А за ним: двенадцатичасовыми стрелками

Вознеслись, взгромоздились строения.

Но всех выше силится

На своей глыбе каменной

Площадной сутенер

С лепыми анжамбеманами.

 

Он машет рукой:

«Где твоя шляпа?»

Ответ мой – нету.

 

Он видит меня идущего

Через горы времени.

Хотя куда уж мне в этой темени

До его темени.

 

Я прошел уже почти мимо, как

Этот, бронзовый, модно стриженый, окультуренный-расштампованный

Кричит,не навстречу, вслед:

«Пролетарский тебе привет!»

 

 

***

На той стороне, за водой и зеленым забором, через дорогу и мимо овальной крыши, тянулась стройка, тянулась выше и выше. Ее леса дразнили осенний парк.

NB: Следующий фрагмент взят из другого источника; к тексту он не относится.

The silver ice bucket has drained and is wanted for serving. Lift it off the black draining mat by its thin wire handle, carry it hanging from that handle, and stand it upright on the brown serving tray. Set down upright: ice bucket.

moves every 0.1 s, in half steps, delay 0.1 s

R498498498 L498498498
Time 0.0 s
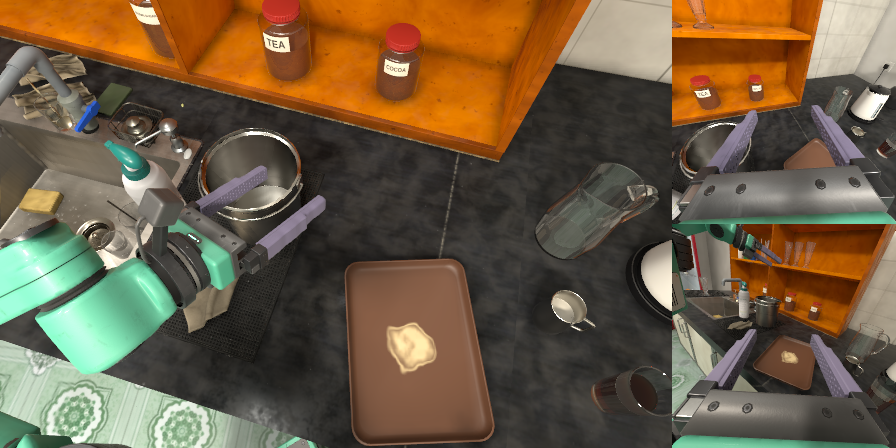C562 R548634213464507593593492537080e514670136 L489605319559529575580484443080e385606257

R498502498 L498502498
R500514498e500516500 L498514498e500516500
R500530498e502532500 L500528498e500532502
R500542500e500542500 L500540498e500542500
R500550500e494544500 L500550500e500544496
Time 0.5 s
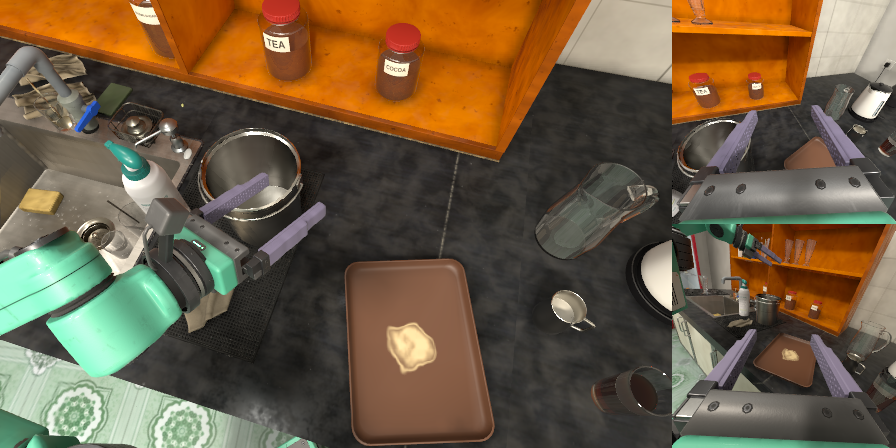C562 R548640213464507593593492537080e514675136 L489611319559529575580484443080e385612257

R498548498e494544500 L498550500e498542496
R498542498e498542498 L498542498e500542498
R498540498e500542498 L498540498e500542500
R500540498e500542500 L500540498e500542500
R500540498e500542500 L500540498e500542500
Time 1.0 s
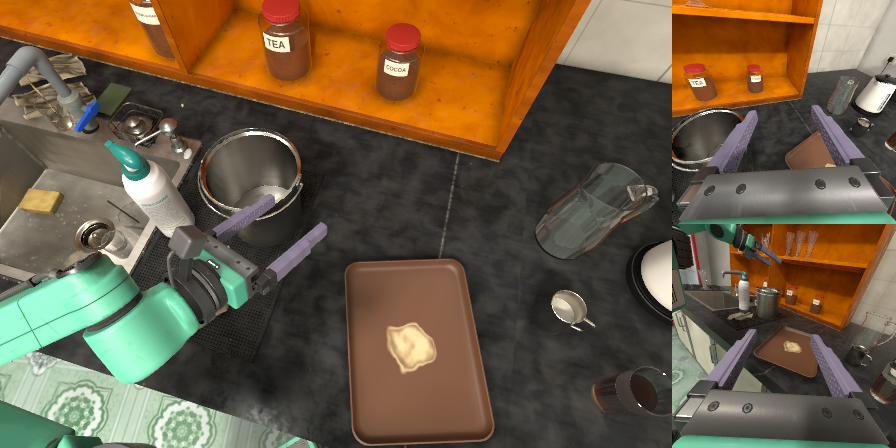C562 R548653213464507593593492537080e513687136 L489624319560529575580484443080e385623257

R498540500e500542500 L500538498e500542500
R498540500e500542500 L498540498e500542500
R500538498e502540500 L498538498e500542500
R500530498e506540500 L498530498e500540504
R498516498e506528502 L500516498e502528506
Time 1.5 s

Говорили, что строят уже года, я же увижу долгожданный конец. Говорили, что это будет мечеть. И будет она с высокими минаретами и голубыми стенами. Последние будут призваны заменять нам небо, пока по нему лениво и тяжко плывут облака.

 

Я кутался, прятался в полы черного пиджака.

Рыжей куртки.

Пальто с милитари подкладкой.

Шее деревьев было без черного шарфа холодно. Мне – и с ним.

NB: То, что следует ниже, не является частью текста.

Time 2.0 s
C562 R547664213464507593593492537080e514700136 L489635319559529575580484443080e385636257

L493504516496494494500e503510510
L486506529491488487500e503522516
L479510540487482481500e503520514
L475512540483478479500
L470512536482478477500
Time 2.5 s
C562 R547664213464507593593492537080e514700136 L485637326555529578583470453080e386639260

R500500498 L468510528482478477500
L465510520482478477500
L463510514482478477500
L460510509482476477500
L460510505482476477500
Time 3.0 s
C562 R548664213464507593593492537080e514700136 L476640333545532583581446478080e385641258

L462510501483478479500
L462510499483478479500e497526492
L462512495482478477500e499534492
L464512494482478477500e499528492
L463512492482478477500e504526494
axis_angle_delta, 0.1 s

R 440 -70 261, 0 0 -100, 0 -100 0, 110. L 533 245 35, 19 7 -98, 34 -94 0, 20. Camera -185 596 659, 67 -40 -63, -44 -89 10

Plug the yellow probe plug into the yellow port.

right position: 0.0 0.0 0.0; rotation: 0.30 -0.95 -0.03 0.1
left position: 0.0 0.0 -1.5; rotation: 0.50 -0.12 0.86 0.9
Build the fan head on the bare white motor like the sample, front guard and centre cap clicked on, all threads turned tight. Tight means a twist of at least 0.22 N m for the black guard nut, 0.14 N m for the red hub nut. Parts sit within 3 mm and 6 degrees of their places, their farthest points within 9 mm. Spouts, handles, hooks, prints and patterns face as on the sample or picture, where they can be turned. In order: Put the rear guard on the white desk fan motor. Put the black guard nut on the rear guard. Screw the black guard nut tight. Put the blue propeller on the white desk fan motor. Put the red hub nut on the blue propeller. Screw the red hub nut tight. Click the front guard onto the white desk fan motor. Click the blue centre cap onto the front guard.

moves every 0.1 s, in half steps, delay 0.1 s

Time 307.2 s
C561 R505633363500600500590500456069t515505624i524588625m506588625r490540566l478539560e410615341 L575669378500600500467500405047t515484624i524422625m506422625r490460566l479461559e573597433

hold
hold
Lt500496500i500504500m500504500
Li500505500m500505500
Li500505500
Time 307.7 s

Лампы мерцали, маня своей неполадкой.

Завлекая на льды скамейки.

Давили на плечи лямки школьного рюкзака.

 

На другой стороне, за озером и коммерцией, через дорогу и мимо парковки, углами торчала звезда. Она, кажется, протыкала краями районы и жилые дома.

Я слышал, что это театр. И вроде бы даже – армии. И вроде бы даже советской, но ей-то откуда взяться.

Напротив, сквозь парк смотря, видел круглый фасад Олимпийского. Круглый он в голове, не на вид – мерещится. Он словно создан для объяснения ортодромии.

 

Все – отражение в мутном озере. Рябью смывающем, нарушающем. Строилась и построена, подсвечена Соборная вся мечеть, с ее минаретами, хоть и синими, но похожими на башни Кремля. Зажигалась и догорает на крыше театра знакомая всем звезда. Олимпийский накрыт коммерцией, а деревья перестали завидовать – им уже все равно. Нет ни куртки, ни рюкзака, ни шапки, ни пиджака.

 

Задувает за пазуху время.

 

 

***

Холодно, прячу руки в карманы, себя – в кафе

 

Какой-то здесь тусклый свет. Ты уверен, что это нужный двор?

 

Я толкал его в ответ, но он выше и больше

 

А снег метелит вверх

 

Как это вообще будет работать? Типа, все снежинки разные и слова разные?

 

Лежу в сугробе, и ладно

 

Я вижу сон, там снег и ночь

И месяц, что сошел точь в точь

Из иллюстраций детской книги

 

После тренировки мы устраиваем перестрелку снежками. Ты с нами?

 

– Вот это сугробище! Давай залезем?

 

А там старый облезлый дом через реку, который вот-вот должны снести

 

Давай еще круг вокруг дома, и я пойду? А то холодно как-то.

 

Шебуршит, шуршит, шелестит, хрустит, трещит, скрипит, дышит

 

Стройки взметнули в бесцветное небо оранжевые руки

 

Ты в этих лиловых уггах, как баба

 

Блин, красиво украсили, да?

 

Столб тоже уже клонится ко сну

 

Опять ерунду какую-то на салфетке калякаешь?

 

Я всегда думала, что этот дом просто чебуречная, а он оказывается такой красивый

 

А в снежке-то оказалась льдинка

***

Январь и декабрь разделены не фейерверками, оливье, мандаринами и ударами башенных часов, а градусами. В январе внезапно, всегда внезапно, приходит хваленная зима: все заваливает снегом, термометр уже ничего не показывает – замерз, а люди похожи на космонавтов, только вместо скафандров –

слои

слои

слои.

Декабрь и январь разделены буферной зоной. Теми тремя, пятью днями, когда по улице ходят только одинокие синяки, когда в магазине спят продавцы, когда можно не смотреть пробки перед выездом. Дни застывших пяти утра.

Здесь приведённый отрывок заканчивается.